Mais personne ne nous écoute ! Probablement comme vous, chers lecteurs du monde entier.
En mars 2010, j’écrivais :
Nous le savions déjà. Pourtant, il fallait un bien gentil député courageux, monsieur Bonardel, pour extraire de la paperasse gouvernementale les organigrammes qui décrivent les méandres du pouvoir de la plus grosse structure de la fonction publique du gouvernement du Québec : le réseau de la Santé. On fait semblant, mais on le savait. Ça s’appelle le phénomène bureaucratique. Cela fait longtemps que tous les étudiants en gestion, en sciences politiques et en droit étudient ce phénomène avec des auteurs aussi connus que Crozier (1) et Etzioni (2), qui ont largement tapissé notre imaginaire et nos bibliothèques.
De toutes les organisations créées par l’homme, tous systèmes politiques confondus, celle qui a la plus grande capacité de survie, ce qui est maintenant convenu d’appeler la résilience, est sans contredit la bureaucratie… gouvernementale, même au détriment de sa mission. Cette bibitte a son propre langage de gestion, ces propres règles éthiques et est capable de se régénérer, d’augmenter ses effectifs décisionnels et surtout de faire face à n’importe quel pouvoir démocratique externe qui pourrait remettre en question sa continuité. Ajoutons un peu d’aide syndicale et politique et la machine devient complètement débridée.
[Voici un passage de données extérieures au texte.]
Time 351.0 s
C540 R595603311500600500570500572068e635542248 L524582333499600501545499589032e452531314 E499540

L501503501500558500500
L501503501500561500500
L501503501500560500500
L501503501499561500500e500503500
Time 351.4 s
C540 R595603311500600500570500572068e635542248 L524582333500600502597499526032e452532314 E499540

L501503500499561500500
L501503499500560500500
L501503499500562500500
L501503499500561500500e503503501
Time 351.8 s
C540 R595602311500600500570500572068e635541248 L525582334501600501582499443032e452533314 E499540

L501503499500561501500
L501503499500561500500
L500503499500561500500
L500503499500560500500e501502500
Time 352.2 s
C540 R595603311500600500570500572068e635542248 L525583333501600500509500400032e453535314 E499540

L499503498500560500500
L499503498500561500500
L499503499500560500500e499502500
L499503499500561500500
Individuellement, je crois que les fonctionnaires sont des professionnels honnêtes qui, en général, ont à cœur de servir la population et d’accomplir leurs tâches. Le problème est lorsqu’ils œuvrent collectivement dans un système dans lequel ils ne voient ni les intrants ni la finalité de leurs tâches. Ils se perdent dans une machine infernale qu’ils ne contrôlent plus eux-mêmes, où plus personne ne veut prendre de décisions et encore moins la responsabilité des dérapages et des erreurs qui entraînent parfois des conséquences fatales pour la santé de la population. Mot d’ordre : survivre jusqu’à sa pension dans l’infernale machine.
La référence biblique à la construction de la tour de Babel révèle les efforts insensés des hommes voulant atteindre le ciel (royaume de Dieu), et qui fut anéantie par suite de l’incapacité de communiquer entre eux, causée par la confusion des langues.
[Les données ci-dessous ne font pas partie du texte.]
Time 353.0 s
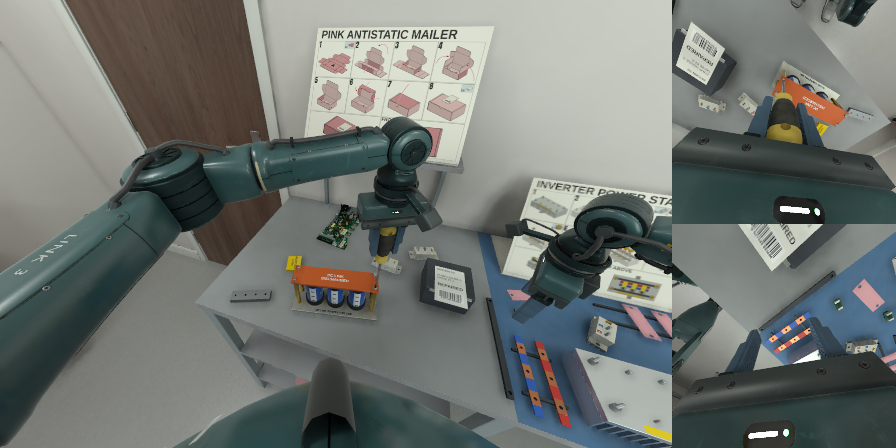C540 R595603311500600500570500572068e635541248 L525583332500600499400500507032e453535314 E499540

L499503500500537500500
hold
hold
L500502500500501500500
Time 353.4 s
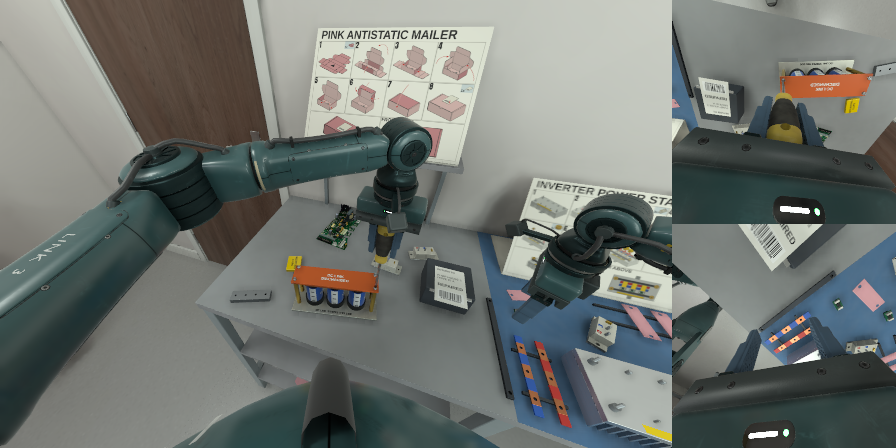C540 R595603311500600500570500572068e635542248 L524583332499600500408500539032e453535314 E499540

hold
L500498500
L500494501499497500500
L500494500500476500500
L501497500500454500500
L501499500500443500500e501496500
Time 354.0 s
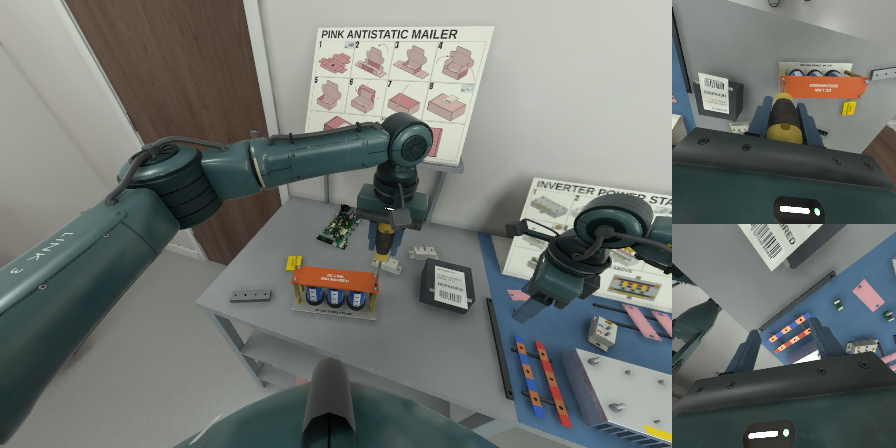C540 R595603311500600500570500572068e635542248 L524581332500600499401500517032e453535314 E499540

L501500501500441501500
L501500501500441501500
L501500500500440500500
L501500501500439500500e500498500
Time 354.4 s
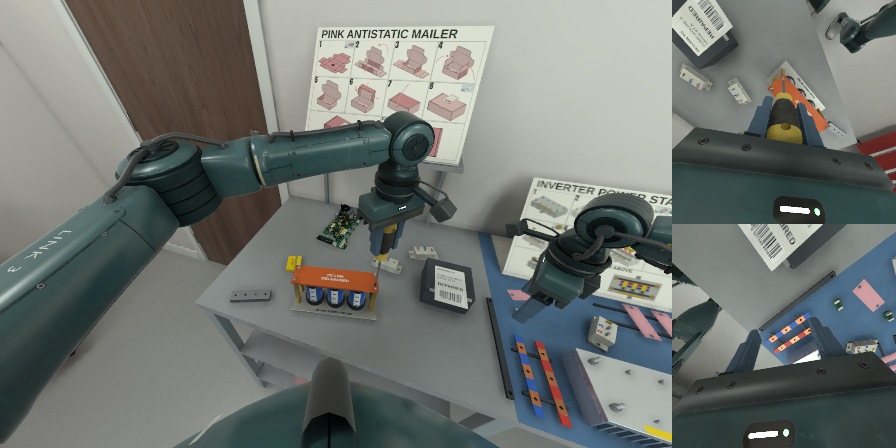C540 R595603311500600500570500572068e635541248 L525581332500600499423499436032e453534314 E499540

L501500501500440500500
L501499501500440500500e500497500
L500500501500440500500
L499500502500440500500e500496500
Comment peut-on imaginer, par exemple, qu’une décision puisse être prise par six personnes de six niveaux d’autorités et de six champs de compétence différents, et qu’aucune action ne peut être entreprise sans l’évaluation, l’analyse de l’impact, le consentement, l’approbation, le contrôle de tout ce personnel en moins de 24 ou 48 heures alors que tous les décideurs sont au même grade administratif et qu’aucun n’a d’autorité finale sur les autres. Ajoutons un peu d’humaineries des gestionnaires, une langue administrative que personne ne comprend et une intervention politique et cela ressemblera franchement et bientôt à la tour de Babel. La bureaucratie survivra mais la tour tombera ! Remarquez que le CHUM n’est encore qu’au stade des plans et devis, pour la troisième fois.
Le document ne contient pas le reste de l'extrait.